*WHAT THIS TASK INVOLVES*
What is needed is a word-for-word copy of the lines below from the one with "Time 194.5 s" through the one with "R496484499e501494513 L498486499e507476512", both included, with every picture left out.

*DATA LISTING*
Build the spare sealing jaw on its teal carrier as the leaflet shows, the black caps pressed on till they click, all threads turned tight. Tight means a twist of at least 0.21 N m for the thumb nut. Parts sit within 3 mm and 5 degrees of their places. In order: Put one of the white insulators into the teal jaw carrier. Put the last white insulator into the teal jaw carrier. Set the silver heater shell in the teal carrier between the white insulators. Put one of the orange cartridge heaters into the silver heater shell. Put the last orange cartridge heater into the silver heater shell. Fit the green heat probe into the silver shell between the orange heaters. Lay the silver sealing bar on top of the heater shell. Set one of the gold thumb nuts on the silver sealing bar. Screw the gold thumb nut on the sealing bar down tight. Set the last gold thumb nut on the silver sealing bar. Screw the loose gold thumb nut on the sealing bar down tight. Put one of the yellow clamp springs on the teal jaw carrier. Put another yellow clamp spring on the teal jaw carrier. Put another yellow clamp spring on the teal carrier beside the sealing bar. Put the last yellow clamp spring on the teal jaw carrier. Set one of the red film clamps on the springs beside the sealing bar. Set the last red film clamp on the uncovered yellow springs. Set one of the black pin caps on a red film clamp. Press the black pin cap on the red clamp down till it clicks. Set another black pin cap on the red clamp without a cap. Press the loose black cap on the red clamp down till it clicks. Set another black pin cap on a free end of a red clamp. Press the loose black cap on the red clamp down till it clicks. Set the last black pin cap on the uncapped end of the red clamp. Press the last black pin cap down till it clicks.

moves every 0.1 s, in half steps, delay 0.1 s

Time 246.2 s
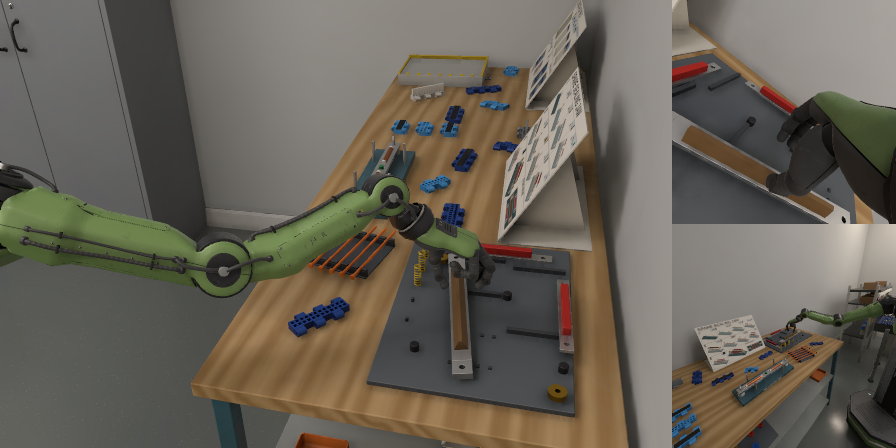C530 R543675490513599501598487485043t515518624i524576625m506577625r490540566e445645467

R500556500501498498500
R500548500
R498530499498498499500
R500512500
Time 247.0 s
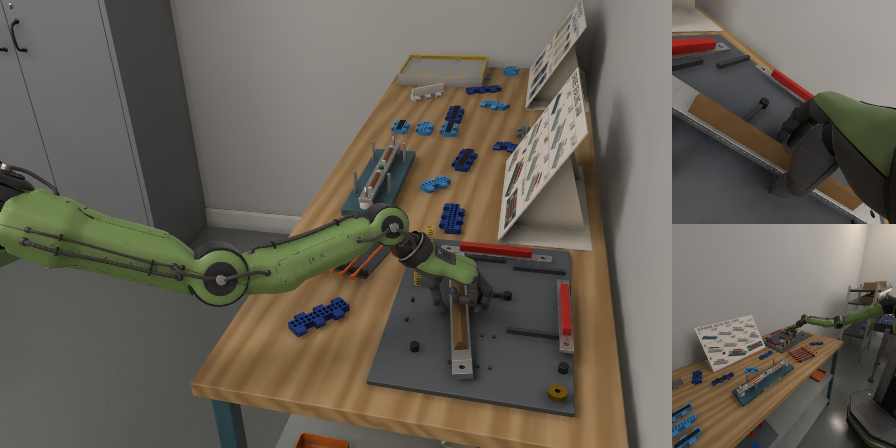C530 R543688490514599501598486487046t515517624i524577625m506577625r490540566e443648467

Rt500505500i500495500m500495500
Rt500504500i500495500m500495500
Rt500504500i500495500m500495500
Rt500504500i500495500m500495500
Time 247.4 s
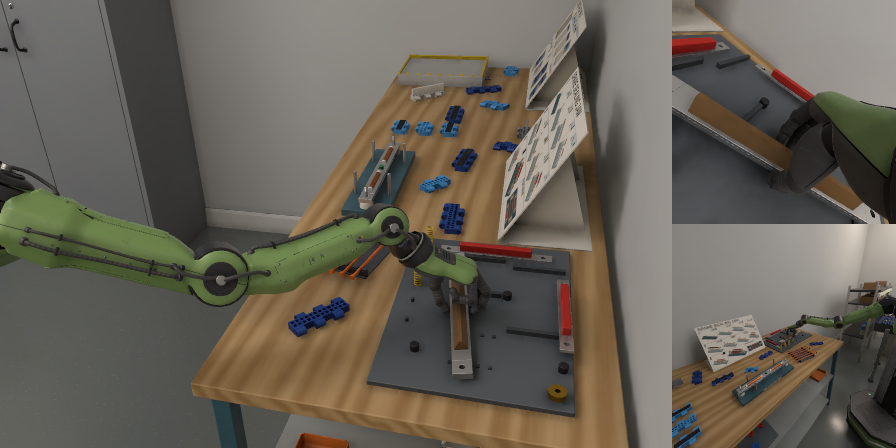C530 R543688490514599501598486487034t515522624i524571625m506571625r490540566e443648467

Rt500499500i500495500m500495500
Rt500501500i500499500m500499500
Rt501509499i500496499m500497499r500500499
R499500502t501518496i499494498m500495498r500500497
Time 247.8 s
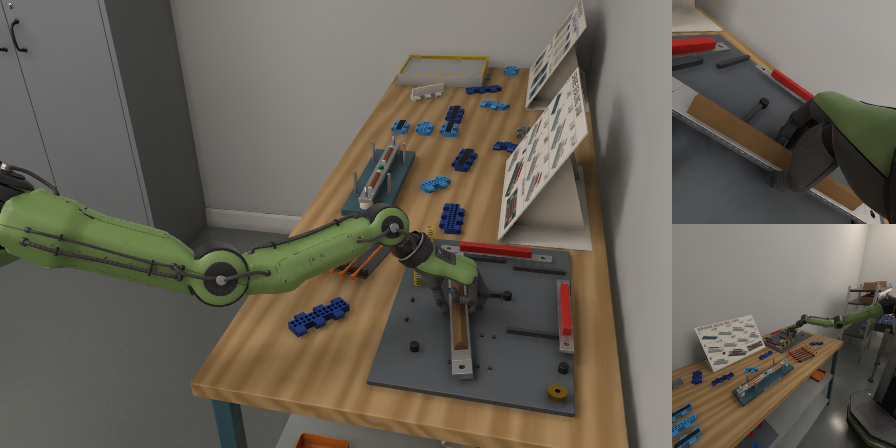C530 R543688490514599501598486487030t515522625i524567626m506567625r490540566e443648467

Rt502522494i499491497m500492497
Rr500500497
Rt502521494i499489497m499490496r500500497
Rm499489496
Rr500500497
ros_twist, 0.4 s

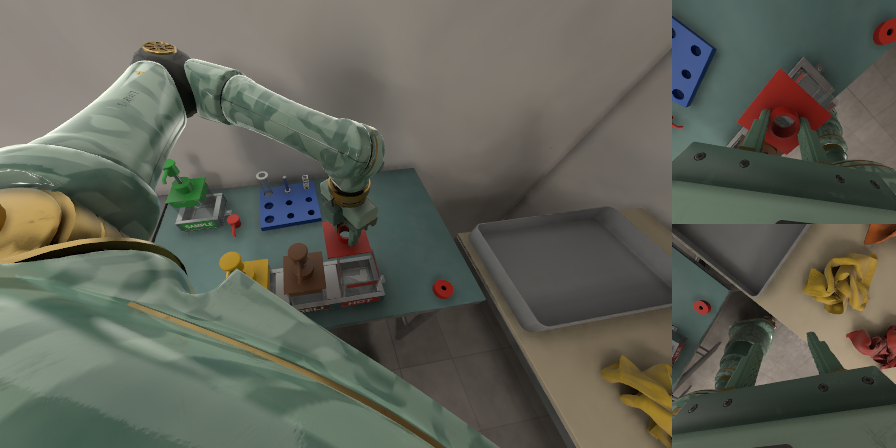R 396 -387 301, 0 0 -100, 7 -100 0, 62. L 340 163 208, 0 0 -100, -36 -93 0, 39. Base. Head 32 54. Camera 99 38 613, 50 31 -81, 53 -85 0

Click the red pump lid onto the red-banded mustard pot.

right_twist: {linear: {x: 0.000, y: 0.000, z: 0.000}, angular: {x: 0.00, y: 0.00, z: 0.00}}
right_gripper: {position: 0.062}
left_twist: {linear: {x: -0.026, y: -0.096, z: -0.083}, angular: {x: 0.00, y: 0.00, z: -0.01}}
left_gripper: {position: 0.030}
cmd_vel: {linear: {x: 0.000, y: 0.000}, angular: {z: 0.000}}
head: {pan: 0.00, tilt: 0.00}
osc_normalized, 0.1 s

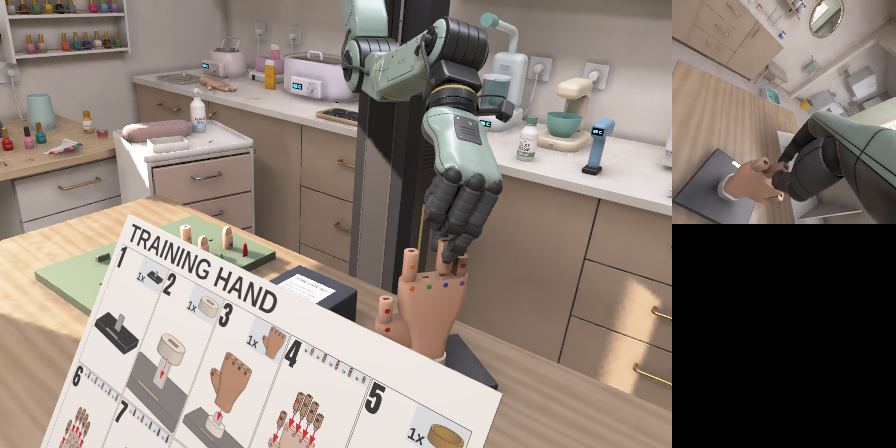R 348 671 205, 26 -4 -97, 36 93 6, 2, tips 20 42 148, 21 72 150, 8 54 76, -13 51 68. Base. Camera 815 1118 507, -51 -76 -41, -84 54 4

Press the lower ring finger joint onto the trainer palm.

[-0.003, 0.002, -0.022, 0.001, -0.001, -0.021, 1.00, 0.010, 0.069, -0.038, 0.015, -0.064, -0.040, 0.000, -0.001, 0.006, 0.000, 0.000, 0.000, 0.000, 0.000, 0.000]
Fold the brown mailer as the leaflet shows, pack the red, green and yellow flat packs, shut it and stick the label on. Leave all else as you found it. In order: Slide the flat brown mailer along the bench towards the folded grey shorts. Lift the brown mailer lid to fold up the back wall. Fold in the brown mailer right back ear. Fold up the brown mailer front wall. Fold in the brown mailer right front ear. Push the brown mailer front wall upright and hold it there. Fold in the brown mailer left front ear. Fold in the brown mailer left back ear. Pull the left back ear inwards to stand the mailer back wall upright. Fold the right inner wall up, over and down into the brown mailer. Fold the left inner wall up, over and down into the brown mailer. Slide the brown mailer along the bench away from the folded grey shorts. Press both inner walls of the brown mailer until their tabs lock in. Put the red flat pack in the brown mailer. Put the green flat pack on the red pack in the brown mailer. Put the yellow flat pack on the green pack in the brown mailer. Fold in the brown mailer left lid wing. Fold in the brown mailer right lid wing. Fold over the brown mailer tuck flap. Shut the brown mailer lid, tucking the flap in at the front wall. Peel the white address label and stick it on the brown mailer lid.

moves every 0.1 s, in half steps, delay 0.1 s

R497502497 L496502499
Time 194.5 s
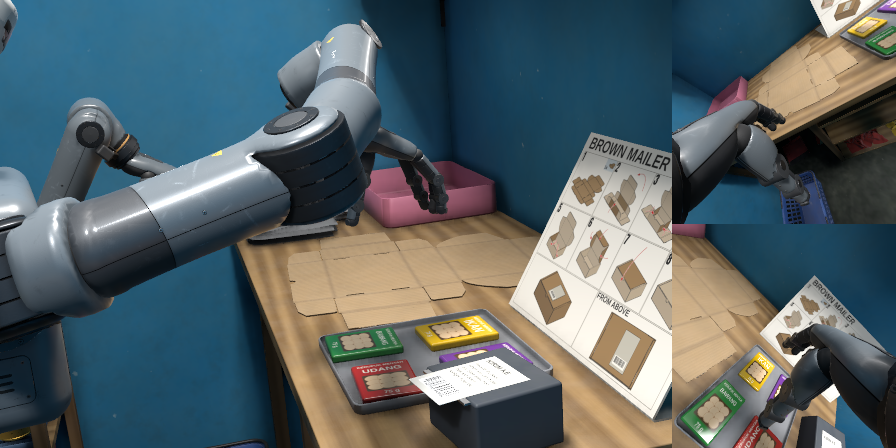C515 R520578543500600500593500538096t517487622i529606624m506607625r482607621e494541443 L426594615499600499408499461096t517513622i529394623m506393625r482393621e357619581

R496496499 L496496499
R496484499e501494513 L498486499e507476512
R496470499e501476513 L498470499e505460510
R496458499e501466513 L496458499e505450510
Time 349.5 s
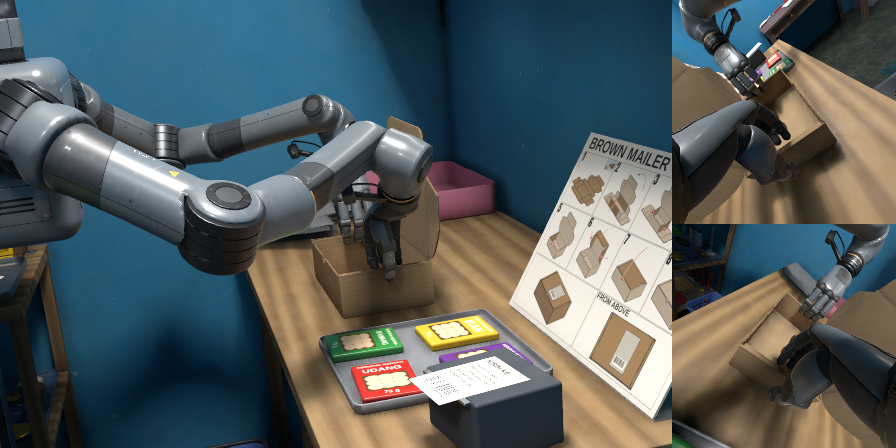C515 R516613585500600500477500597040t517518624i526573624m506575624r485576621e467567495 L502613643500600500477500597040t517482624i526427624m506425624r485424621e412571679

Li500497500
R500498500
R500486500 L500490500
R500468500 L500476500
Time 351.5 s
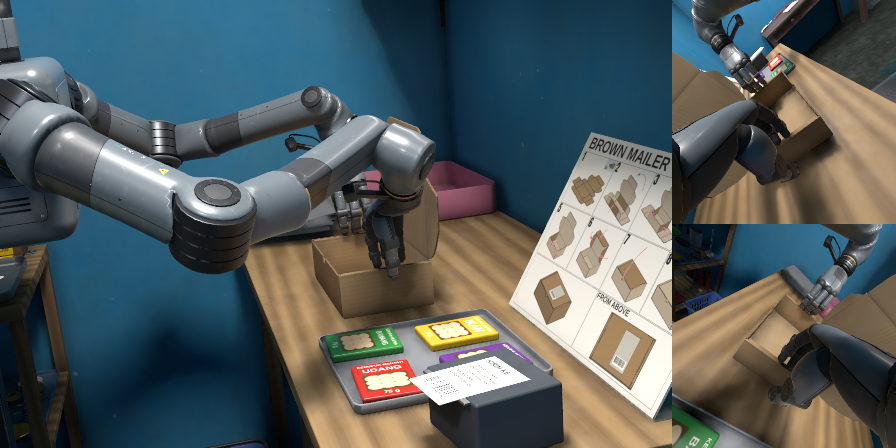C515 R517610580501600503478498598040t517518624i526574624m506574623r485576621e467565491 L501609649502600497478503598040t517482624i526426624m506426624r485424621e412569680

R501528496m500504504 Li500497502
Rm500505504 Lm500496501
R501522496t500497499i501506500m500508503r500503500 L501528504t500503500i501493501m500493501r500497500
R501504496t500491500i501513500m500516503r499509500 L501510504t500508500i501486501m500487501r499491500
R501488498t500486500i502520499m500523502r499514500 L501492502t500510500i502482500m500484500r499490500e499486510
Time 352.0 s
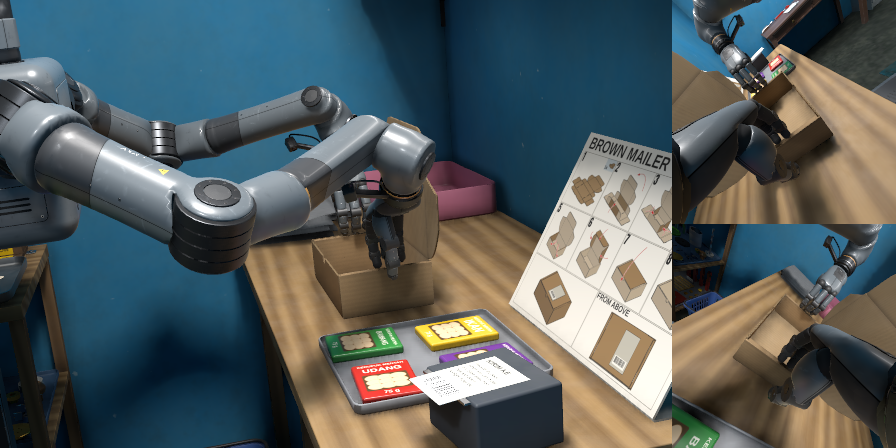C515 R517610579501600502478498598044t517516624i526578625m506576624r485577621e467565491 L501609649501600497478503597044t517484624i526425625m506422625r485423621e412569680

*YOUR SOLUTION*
Time 194.5 s
C515 R520578543500600500593500538096t517487622i529606624m506607625r482607621e494541443 L426594615499600499408499461096t517513622i529394623m506393625r482393621e357619581

R496496499 L496496499
R496484499e501494513 L498486499e507476512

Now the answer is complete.